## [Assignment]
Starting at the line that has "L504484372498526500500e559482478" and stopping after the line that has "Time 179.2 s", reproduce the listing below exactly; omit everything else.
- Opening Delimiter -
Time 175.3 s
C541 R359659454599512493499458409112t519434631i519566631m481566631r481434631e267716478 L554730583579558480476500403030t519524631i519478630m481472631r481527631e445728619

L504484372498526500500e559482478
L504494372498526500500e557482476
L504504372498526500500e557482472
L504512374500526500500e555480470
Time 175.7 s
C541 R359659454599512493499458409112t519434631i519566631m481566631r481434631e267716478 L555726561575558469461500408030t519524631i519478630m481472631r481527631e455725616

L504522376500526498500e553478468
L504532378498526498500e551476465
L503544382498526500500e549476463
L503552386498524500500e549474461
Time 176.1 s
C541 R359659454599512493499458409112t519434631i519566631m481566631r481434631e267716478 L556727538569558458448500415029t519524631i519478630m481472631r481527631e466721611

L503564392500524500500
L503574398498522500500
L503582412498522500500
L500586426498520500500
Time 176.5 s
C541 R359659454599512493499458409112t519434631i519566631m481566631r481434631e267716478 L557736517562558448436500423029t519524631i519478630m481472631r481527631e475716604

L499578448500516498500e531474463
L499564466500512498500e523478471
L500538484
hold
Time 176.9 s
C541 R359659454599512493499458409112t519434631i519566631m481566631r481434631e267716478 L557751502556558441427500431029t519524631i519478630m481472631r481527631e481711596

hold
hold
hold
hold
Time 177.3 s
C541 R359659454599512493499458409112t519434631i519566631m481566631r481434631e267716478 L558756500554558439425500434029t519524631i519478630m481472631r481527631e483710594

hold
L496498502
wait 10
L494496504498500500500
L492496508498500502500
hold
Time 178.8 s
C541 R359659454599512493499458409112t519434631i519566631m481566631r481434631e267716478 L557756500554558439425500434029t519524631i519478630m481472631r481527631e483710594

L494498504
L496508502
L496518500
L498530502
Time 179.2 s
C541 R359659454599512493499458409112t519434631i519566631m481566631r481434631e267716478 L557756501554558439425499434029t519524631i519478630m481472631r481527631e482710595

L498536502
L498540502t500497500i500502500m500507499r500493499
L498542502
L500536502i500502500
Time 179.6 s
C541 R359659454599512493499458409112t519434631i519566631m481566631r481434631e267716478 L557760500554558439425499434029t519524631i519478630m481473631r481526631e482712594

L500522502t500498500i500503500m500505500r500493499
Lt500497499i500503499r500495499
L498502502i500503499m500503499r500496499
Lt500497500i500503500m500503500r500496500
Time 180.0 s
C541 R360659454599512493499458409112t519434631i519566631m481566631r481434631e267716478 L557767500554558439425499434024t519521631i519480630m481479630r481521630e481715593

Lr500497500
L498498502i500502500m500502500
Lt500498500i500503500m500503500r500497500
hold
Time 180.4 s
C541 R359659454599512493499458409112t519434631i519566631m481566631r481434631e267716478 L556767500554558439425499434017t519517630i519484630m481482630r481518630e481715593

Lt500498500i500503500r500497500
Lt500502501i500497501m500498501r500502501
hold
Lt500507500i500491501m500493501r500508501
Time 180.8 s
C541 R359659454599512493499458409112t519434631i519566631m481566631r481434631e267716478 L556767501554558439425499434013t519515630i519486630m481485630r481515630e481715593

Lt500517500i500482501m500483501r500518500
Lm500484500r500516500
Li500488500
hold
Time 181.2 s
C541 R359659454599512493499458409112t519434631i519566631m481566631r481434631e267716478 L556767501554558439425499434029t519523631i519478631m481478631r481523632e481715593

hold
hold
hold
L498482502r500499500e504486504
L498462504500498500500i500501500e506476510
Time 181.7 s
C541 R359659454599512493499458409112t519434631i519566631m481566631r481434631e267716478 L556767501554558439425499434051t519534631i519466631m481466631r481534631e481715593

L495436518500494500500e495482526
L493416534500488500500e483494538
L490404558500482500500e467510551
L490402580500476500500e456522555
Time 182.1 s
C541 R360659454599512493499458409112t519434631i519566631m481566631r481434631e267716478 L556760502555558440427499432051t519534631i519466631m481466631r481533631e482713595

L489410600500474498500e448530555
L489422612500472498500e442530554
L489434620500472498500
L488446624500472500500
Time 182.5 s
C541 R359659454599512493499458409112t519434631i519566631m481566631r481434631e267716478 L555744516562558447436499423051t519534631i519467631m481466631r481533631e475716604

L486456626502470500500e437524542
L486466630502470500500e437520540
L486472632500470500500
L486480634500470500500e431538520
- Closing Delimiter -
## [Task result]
L504484372498526500500e559482478
L504494372498526500500e557482476
L504504372498526500500e557482472
L504512374500526500500e555480470
Time 175.7 s
C541 R359659454599512493499458409112t519434631i519566631m481566631r481434631e267716478 L555726561575558469461500408030t519524631i519478630m481472631r481527631e455725616

L504522376500526498500e553478468
L504532378498526498500e551476465
L503544382498526500500e549476463
L503552386498524500500e549474461
Time 176.1 s
C541 R359659454599512493499458409112t519434631i519566631m481566631r481434631e267716478 L556727538569558458448500415029t519524631i519478630m481472631r481527631e466721611

L503564392500524500500
L503574398498522500500
L503582412498522500500
L500586426498520500500
Time 176.5 s
C541 R359659454599512493499458409112t519434631i519566631m481566631r481434631e267716478 L557736517562558448436500423029t519524631i519478630m481472631r481527631e475716604

L499578448500516498500e531474463
L499564466500512498500e523478471
L500538484
hold
Time 176.9 s
C541 R359659454599512493499458409112t519434631i519566631m481566631r481434631e267716478 L557751502556558441427500431029t519524631i519478630m481472631r481527631e481711596

hold
hold
hold
hold
Time 177.3 s
C541 R359659454599512493499458409112t519434631i519566631m481566631r481434631e267716478 L558756500554558439425500434029t519524631i519478630m481472631r481527631e483710594

hold
L496498502
wait 10
L494496504498500500500
L492496508498500502500
hold
Time 178.8 s
C541 R359659454599512493499458409112t519434631i519566631m481566631r481434631e267716478 L557756500554558439425500434029t519524631i519478630m481472631r481527631e483710594

L494498504
L496508502
L496518500
L498530502
Time 179.2 s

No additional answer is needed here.